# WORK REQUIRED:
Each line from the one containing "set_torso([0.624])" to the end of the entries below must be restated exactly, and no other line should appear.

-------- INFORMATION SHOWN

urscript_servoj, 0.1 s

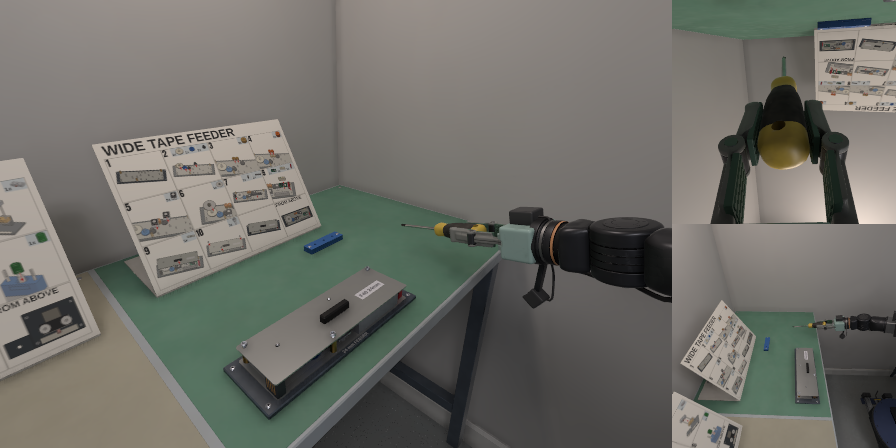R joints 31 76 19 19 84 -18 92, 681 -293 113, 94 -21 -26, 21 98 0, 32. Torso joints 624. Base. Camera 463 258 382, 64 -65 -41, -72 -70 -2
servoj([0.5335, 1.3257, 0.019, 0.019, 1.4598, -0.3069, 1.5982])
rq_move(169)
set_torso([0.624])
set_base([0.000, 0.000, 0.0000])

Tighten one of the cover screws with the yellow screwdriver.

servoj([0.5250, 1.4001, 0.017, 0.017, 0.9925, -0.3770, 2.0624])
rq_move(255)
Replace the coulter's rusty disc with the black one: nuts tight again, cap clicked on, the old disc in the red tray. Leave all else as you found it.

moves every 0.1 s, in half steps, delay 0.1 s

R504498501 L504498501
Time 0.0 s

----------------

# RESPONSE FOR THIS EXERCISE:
set_torso([0.624])
set_base([0.000, 0.000, 0.0000])

Tighten one of the cover screws with the yellow screwdriver.

servoj([0.5250, 1.4001, 0.017, 0.017, 0.9925, -0.3770, 2.0624])
rq_move(255)
Replace the coulter's rusty disc with the black one: nuts tight again, cap clicked on, the old disc in the red tray. Leave all else as you found it.

moves every 0.1 s, in half steps, delay 0.1 s

R504498501 L504498501
Time 0.0 s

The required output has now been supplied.